First World Problems and Refugees
10:12 PM
First world problems:
- I want to eat my chips…but I can't hear the TV.
- My laptop is dying…but the charger is in another room.
- My shampoo and conditioner never run out at the same time.
- I poured cereal into my bowl without checking to see if we still had milk…we didn't.
- There are so may un-popped kernels in my microwave popcorn.
- My diamond earrings keep scratching my i-phone.
- My soda fizzed too much when I poured it into my glass that I had to wait for the fizz to go down before I continued pouring.
I remember the first
time I heard a radio show joking about first world problems and I laughed right
along with the hosts. I still laugh, but there is a sense of sad irony to the
joke. The only reason these first world problems make us laugh is because we
are aware of the greater world of real problems that afflict people in more
desperate situations.
Just as there are
physical first world problems, there are also spiritual first world problems.
Isaiah wrote prophetically about a future day where those in prosperous
situations would, because of their blessings and the forgetfulness that such
blessings bring, reject God, his prophets, and ultimately his salvation:
How many of these
sound familiar?
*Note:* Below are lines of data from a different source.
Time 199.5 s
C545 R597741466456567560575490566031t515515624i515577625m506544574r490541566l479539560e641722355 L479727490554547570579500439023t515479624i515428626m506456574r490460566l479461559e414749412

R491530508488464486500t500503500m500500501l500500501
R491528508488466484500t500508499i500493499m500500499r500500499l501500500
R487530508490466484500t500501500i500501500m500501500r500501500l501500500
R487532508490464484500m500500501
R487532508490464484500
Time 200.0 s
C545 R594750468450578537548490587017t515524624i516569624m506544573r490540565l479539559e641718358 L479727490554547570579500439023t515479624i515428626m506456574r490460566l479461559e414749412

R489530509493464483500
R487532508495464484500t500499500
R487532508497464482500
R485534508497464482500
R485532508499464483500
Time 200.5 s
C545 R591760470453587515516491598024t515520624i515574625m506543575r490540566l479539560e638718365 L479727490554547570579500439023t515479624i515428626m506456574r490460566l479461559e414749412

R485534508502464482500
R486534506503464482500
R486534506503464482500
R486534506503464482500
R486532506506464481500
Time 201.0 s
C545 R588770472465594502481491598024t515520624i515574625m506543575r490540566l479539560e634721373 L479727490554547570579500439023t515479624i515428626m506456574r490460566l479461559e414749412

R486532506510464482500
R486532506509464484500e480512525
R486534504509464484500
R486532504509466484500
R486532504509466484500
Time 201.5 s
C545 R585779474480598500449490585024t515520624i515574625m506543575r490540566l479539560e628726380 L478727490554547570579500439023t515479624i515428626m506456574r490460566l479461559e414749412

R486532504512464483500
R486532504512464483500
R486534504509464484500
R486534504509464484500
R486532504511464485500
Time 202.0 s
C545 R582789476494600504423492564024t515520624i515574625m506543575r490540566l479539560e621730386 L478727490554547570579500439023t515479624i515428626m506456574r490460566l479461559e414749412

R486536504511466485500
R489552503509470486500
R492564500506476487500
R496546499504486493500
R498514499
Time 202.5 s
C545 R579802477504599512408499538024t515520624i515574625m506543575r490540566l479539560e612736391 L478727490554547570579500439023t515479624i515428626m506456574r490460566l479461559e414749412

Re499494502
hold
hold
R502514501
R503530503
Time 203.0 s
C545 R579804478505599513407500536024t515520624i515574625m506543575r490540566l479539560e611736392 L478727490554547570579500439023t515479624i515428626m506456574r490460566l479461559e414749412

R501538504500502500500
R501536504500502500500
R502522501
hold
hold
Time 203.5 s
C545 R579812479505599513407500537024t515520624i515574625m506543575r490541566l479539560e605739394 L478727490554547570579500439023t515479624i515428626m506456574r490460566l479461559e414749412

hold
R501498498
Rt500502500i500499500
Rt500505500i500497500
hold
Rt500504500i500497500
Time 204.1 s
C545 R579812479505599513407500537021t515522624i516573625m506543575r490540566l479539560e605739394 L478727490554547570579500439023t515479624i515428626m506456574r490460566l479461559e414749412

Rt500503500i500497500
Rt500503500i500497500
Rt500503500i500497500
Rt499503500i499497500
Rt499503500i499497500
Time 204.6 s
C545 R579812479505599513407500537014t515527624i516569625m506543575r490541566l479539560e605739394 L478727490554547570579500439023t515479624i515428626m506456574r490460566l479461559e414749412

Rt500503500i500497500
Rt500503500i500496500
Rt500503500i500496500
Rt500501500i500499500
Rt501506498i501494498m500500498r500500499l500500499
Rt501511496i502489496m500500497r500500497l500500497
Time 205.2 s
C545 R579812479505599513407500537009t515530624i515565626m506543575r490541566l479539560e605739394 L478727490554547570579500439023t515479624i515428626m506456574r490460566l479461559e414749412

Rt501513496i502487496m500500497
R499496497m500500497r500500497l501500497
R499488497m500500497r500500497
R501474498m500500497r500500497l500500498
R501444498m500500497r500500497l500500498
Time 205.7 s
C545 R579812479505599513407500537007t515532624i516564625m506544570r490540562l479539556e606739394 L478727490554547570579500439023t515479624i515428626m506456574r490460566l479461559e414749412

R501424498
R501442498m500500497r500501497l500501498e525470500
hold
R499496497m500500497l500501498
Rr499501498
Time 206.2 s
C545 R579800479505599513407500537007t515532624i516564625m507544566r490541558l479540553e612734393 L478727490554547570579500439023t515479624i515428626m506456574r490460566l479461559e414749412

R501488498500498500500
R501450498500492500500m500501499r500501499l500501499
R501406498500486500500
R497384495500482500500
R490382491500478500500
People that "call evil good and good evil"?
Individuals who are "wise in their own eyes"? People who
"justify the wicked" because they earn a "reward" and
subsequently seek to take "the righteousness of the righteous" away
from humble people trying to do good? Hecklers who say to prophets and
apostles, "see not . . . Prophesy not unto us right things, but prophesy
unto us smooth things"? People who through their criticism and
condemnations say to those who simply want to follow God, "Get you out of
the way, turn aside out of the path, cause the Holy One of Israel to cease from
before us"?
We had some friends
visit recently from Germany. We asked them what the response was in their country to
all of the internet clamor criticizing Church leaders and their words and
decisions. We asked what they thought about those angry voices arguing about
women and the priesthood, the Church's support of traditional marriage, those
who vocally oppose sustainings in conference, writers and bloggers who are
fixated on Church history or supposedly troubling issues.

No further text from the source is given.